Question

Suppose that we want to generate a random variable \(X\) that is equally likely to be either 0 or 1 , and that all we have at our disposal is a biased coin that, when flipped, lands on heads with some (unknown) probability \(p\). Consider the following procedure: 1\. Flip the coin, and let \(0_{1}\), either heads or tails, be the result. 2\. Flip the coin again, and let \(0_{2}\) be the result. 3\. If \(0_{1}\) and \(0_{2}\) are the same, return to step 1 . 4\. If \(0_{2}\) is heads, set \(X=0\), otherwise set \(X=1\). (a) Show that the random variable \(X\) generated by this procedure is equally likely to be either 0 or 1 . (b) Could we use a simpler procedure that continues to flip the coin until the last two flips are different, and then sets \(X=0\) if the final flip is a head, and sets \(X=1\) if it is a tail?

Short answer

In summary, the given procedure generates a random variable X with equal probabilities for both outcomes (0 and 1), as shown by P(X=0) = P(X=1) = p*(1-p). The proposed simpler procedure, which continues flipping the coin until the last two flips are different and sets X=0 if the final flip is a head or X=1 if it is a tail, also provides equal probabilities for X=0 and X=1 and can be used as an alternative.

Step-by-step solution

Understanding the given procedure

The given procedure consists of the following steps: 1. Flip the coin and record the result (0₁). 2. Flip the coin again and record the result (0₂). 3. If both results are the same, repeat steps 1-2. 4. If 0₂ is heads, set X=0. If 0₂ is tails, set X=1. Now, let's analyze this procedure.

Finding probabilities

We have two outcomes for each flip, heads (H) and tails (T): - First flip: \(0_{1}\) = H with probability p; \(0_{1}\) = T with probability (1-p). - Second flip: \(0_{2}\) = H with probability p; \(0_{2}\) = T with probability (1-p).
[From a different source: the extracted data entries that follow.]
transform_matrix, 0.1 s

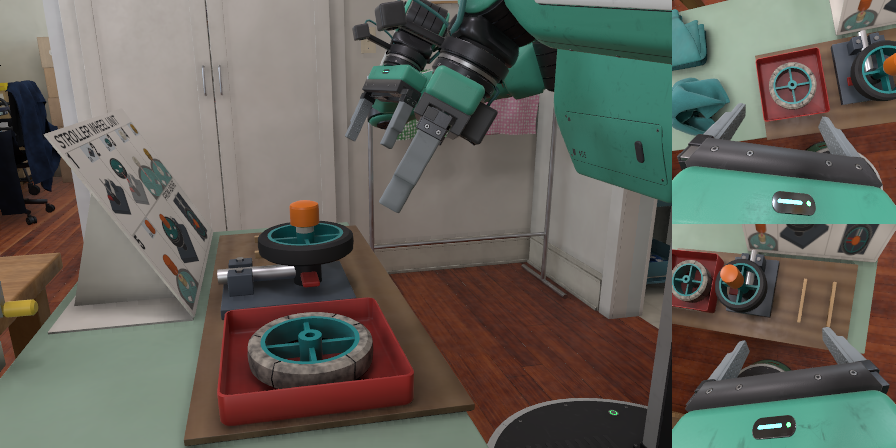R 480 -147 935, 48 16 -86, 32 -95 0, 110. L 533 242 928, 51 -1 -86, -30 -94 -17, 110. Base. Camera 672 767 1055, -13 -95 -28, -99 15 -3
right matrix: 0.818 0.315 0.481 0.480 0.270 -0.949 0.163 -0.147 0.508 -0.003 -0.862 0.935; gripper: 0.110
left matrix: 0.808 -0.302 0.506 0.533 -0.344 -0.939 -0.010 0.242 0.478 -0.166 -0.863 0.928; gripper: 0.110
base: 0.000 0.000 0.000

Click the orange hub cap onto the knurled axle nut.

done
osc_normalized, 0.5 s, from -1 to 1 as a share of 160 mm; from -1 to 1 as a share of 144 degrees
The pairs of outcomes for both flips are: (HH), (HT), (TH), (TT). Their probabilities are: - P(HH) = p*p = \(p^2\) - P(HT) = p*(1-p) - P(TH) = (1-p)*p = p(1-p) - P(TT) = (1-p)*(1-p) = \((1-p)^2\) According to the given procedure, we only consider the cases where the outcome of two flips are different (HT or TH). So, let's calculate P(X=0) and P(X=1) using the probabilities of these cases.

Probabilities of X

Based on the procedure: - X = 0 when \(0_{2}\) is heads, i.e., the pair is (HT). - X = 1 when \(0_{2}\) is tails, i.e., the pair is (TH). So, - P(X=0) = P(HT) = p*(1-p) - P(X=1) = P(TH) = p*(1-p) As we can see, the probabilities of X = 0 and X = 1 are equal. Now let's analyze the simpler procedure proposed in (b).

Simpler procedure

The simpler procedure suggests to continue flipping the coin until the last two flips are different, and then set X=0 if the final flip is a head, and set X=1 if it is a tail. We must show that this procedure also returns equal probabilities for X = 0 and X =1. Let's consider the sequence of flips: - If the first two flips are already different (HT or TH), we immediately have equal chances for X, as shown above. - If the first two flips are the same (HH or TT), we continue flipping: - If the first two flips were HH, then P(HT)=p*(1-p). As before, HT defines X=0, and we do not proceed further with TH because the first two flips were not different. - If the first two flips were TT, then P(TH)=p*(1-p). As before, TH defines X=1, and we do not proceed further with HT because the first two flips were not different. The proposed simpler procedure also satisfies the condition of equal probabilities for X=0 and X=1, so it can be used as an alternative.